As for my educational background, I speak English perfectly well. I started in the U.S. in a "gifted & talented" program in the second grade. I graduated in the top 1 percent of my high school class 2 years ago, 9th out of a class of 1,000. I'm currently a sophomore in college, and am majoring in math and economics, with a minor in political science. My GPA is currently 3.7.
I had been fed the message that with my good grades and hard work, I'd be able to get into the best schools with enough scholarship money to pay for everything. I believed in those promises, but when it came time for me to reap my reward, I found there was none. I see kids around me who could care less about school that are receiving grants and scholarships left and right. They drive new cars and wear nice clothes because they don't have to worry about how to pay for school. They get internships to gain work experience that I can't apply for. They have the option of working on campus, or working part-time for a little extra beer money, but I don't have that flexibility. My life is consumed with school, work, and commuting, so I don't have time to enjoy the college experience. I can't join a sorority or play sports or join organizations and gain leadership experience because my life is filled with much greater responsibilities. I'm so young, yet I feel much older; I feel I've been robbed of an adolescence I'll never be able to get back. It's one thing to take away my right to call the U.S. home, but it's entirely different to rob me of an education that I've worked so hard for, not to mention contributed my own taxes to, therefore disabling me from succeeding anywhere else in the world I go without a college degree.

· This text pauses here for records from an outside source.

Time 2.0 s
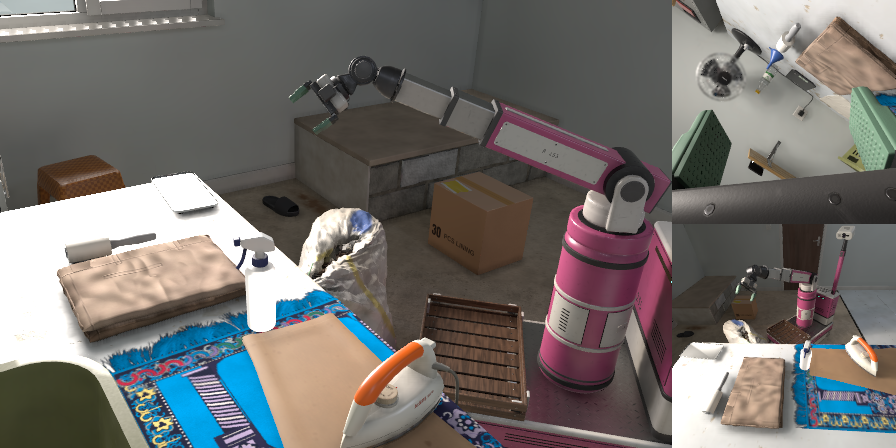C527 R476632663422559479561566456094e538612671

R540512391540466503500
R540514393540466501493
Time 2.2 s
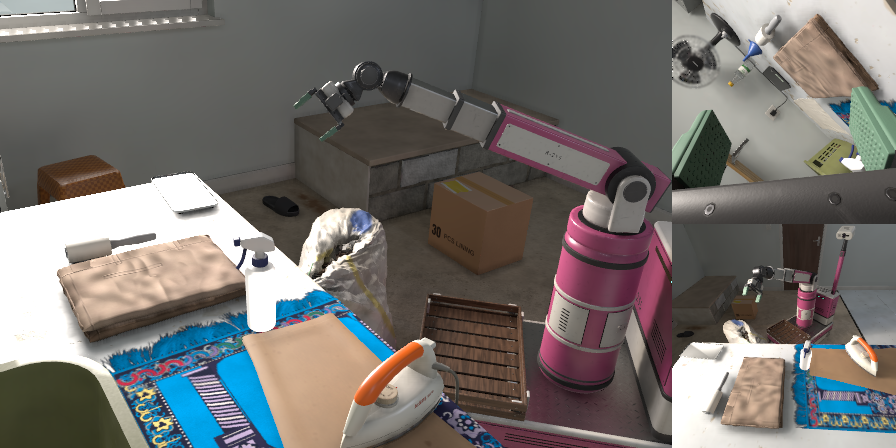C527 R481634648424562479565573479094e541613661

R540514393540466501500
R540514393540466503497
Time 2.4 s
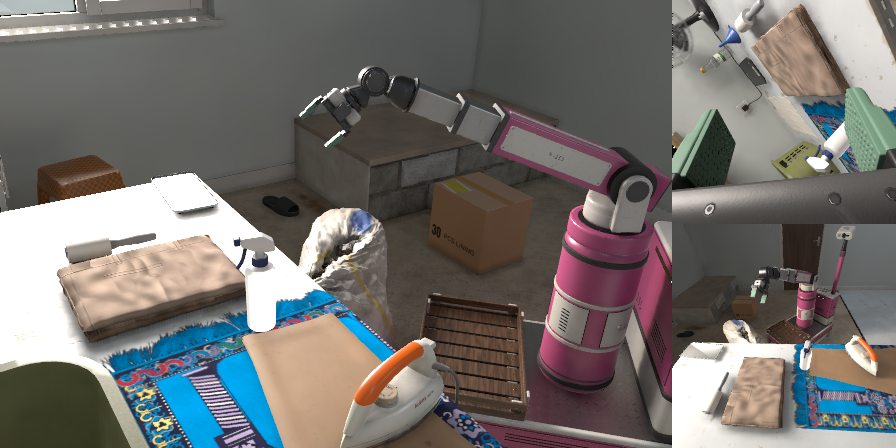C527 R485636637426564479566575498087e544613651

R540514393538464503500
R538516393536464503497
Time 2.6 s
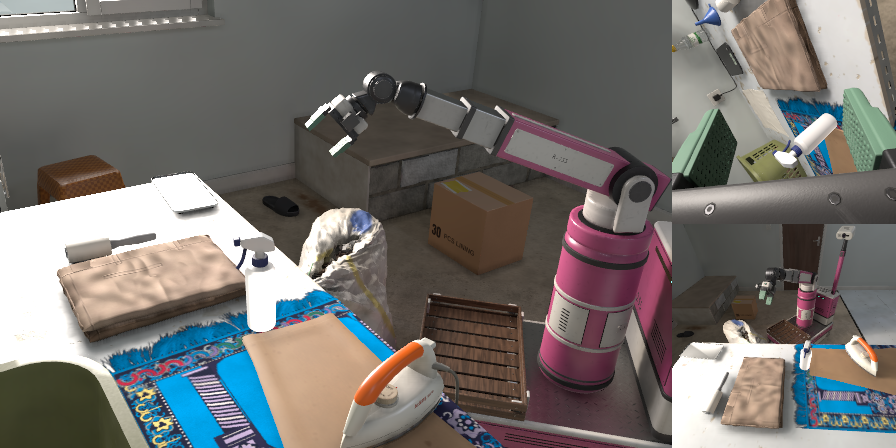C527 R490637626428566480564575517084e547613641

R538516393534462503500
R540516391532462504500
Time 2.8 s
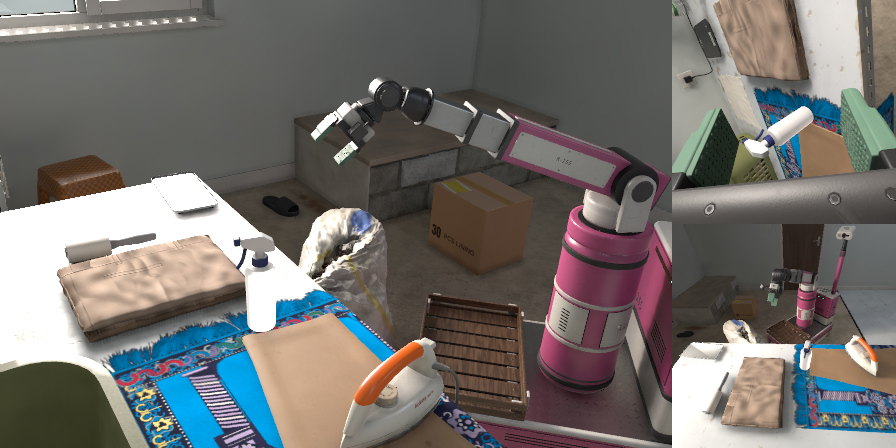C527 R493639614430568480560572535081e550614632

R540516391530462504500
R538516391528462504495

As of now, the passage of the Dream Act is my only realistic hope. My story differs from a lot of other DREAMies in a few ways. The biggest dividing factor, and the most unfortunate one, is that my family, myself included, is currently in removal proceedings. My life these days is consumed with thoughts of being deported, as it is now a very sickening reality. I feel stuck in neutral: there's no means to look forward and no use looking back. My goal is to persuade you that, whatever your views are on immigration, the DREAM Act is VITAL. Look past the big, controversial issue that is immigration and see the true issue at hand: human beings punished on a daily basis for a decision they did not make for themselves. How is that even morally sound, or constitutional? If a man robbed a bank, got caught, and happened to be so great a role model that he brought his young son along, would the kid be sent to jail also? That is exactly the case here - What did I, as my own person, do wrong? Exactly what crime, on the record books, did I commit? I'd love to know.
There really is no way for me to deal with being treated as a lesser being. It makes it so much harder to get up and face the world everyday, but you do it simply because you have no choice, and because maybe one day, things will be better. I definitely self-identify as a DREAMer, even though I might not be able to take advantage of it once, not if, it passes. I identify as American, not African-American, or Nigerian-American, but simply American. I consider myself agnostic at the moment because it's been hard to believe in the greater good and have faith when I'm being treated as if I'm less than human. I identify as a female, and aspire to be a strong, driven, independent female one day. I identify as a student, but not completely sometimes. I identify as a caretaker for my sister. Most importantly, I identify as a voice that has been silenced, as a forgotten victim of a very flawed system.
My greatest fear, the one that consumes my thoughts incessantly, is that I'll be deported. I fear for my future, or rather my lack of a future. I fear that I'll always be the story of unrealized potential. I fear I'll be another lost statistic. My dreams don't involve cars or money, only the freedom to live.